Haber / Seçkin Koç

Pandemi sürecinde kurumsal destek verdiğim holdingler/işletmeler aracılığıyla yüzlerce insanla ve onlarca bireysel danışanla çalıştım. Ve kendim dahil istisnasız gördüm ki, belirsizlik bizlere zor geliyor. Taşıması ağır bir yük gibi adeta; belirsizlik barındıran her durumdan ve deneyimden bir an önce kurtulmak istiyoruz. Bu da bizleri “yaşama dayanmak” ya da “yaşamla mücadele” gibi anlamsız kelime kalıplarına hapsediyor. Oysa bazen basit çözümler hemen burnumuzun dibinde oluyor. Yaşamı sürdürebilmek için aklı başında olmak yeterli; aklı başında olmak ise tek bir gerçekliğe dayanıyor: Dikkat!

***

Dikkat, ilişki kurma, bağlanma demektir ve onu neye yönlendirdiyseniz “o şey” ile ilişkilenmektesinizdir. Bu ilişkilenme süreci zamanla yaşamınızın parçası ya da yaşamınızın kendisi gibi algılanmaya başlanır. Buradaki önemli eşik bana sorarsanız, ilişkilenmekte olduğunuz şeylerin ne kadarının idrakında olduğunuz. Zira bir süre sonra yaşamınız haline gelen o algıyla o kadar bütünleşirsiniz ki, çok da farkında olmadan alışkanlıkla sürekli devam ederseniz takındığınız bir tutuma, takılı kaldığınız bir role ya da üzerinize yapışan nahoş bir duyguya. 
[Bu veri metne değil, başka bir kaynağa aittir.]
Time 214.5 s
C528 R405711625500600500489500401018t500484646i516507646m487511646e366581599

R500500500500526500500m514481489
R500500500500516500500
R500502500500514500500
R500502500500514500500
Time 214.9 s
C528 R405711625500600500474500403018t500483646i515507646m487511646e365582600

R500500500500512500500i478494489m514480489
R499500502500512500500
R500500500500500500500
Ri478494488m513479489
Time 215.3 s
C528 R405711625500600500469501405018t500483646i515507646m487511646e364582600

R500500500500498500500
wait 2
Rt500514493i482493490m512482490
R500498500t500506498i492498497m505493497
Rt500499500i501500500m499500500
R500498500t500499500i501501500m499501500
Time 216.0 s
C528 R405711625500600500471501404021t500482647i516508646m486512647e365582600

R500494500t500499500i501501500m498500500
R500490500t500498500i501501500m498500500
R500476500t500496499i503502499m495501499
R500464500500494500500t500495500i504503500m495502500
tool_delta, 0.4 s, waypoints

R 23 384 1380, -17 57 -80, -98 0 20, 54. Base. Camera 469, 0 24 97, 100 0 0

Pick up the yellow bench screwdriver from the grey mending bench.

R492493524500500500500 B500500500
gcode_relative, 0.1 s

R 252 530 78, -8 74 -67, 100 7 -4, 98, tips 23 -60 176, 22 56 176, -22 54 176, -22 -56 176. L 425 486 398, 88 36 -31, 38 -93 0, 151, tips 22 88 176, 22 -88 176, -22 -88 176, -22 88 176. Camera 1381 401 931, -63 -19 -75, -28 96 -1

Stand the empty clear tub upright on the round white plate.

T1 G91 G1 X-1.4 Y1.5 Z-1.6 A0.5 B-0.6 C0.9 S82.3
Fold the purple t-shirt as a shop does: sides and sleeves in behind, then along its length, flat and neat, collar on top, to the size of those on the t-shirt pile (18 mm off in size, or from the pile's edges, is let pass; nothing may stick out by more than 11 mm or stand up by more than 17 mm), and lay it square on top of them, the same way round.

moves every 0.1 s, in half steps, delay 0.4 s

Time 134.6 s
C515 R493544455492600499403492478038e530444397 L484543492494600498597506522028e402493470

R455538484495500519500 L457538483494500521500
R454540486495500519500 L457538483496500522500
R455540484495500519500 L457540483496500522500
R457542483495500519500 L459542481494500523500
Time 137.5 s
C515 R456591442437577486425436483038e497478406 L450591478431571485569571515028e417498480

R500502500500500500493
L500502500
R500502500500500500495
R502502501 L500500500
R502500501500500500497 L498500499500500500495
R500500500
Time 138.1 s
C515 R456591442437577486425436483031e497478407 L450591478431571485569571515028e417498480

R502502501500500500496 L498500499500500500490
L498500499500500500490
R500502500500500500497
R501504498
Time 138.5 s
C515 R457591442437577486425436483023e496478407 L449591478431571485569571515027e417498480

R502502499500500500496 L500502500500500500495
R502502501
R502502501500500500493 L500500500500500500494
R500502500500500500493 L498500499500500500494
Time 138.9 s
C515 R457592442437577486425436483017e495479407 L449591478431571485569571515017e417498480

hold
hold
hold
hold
Esasında deneyimlerim ve gözlemlerim gösterdi ki, 125 nanometre büyüklüğündeki bu virüs özellikle ilişkilenme şeklimize dair güçlü bir katalizör. Eğer pandemiden önce ilişkileriniz, partnerinizle, ebeveyninizle, çocuklarınızla, iş yerindeki takım arkadaşlarınızla ilişkileriniz ve en önemlisi kendinizle ilişkiniz konusunda farkındalıklı bir frekanstaysanız, bu bağı güçlü bir zemine oturtabilmek için zorlu ama büyüten adımları attıysanız; pandemide kendinizin ya da ilişkilerinizin bir üst sürümüne geçmek için fırsatı değerlendirmişsiniz demektir. Ancak zaten sorunlu olan bu ilişki örüntülerine bakma cesareti göstermediyseniz ve dürüst olalım bu sorunun çözümüne yönelik yapıcı ve kalıcı bir yatırımınız yoksa,6000 tanesi bir araya gelince ancak bir pirinç tanesi büyüklüğünde olan bu virüs ile gelen süreç, sizin derinlere ittiğiniz o sorunları daha da yüzeye taşımış olabilir. 

***

İşte bu aşamada soru belki de şu olmalı: dikkatiniz nerede? Lütfen beş dakika durun ve ilişkilerinizin içerisinde sizi zorlayan bir tanesini seçin. Adeta yaşamınızı kilitlediğini düşündüğünüz bu ilişki hangi yöne doğru akıyormuş gibi geliyor size? Dikkatiniz acaba bu ilişkide nerede olabilir? Ve bir de minik başlangıç uyarısı: Bu soruya kendi içinizde vereceğiniz samimi yanıt sizin hezeyanlarınızı, size ait olmayan hayalleri, diğerlerinin ya da çevrenin hedeflerini, en önemlisi gerçeklik sandığınız yanılsamaları barındırıyor olabilir. Unutmayın, dikkat nereye yönelirse, yaşam da o tarafa doğru akıyor. Yaşamınızın aktığı yönden memnun değilseniz, suya yeni bir yol çizebilmek için adımı atabilme sorumluluğu size ait.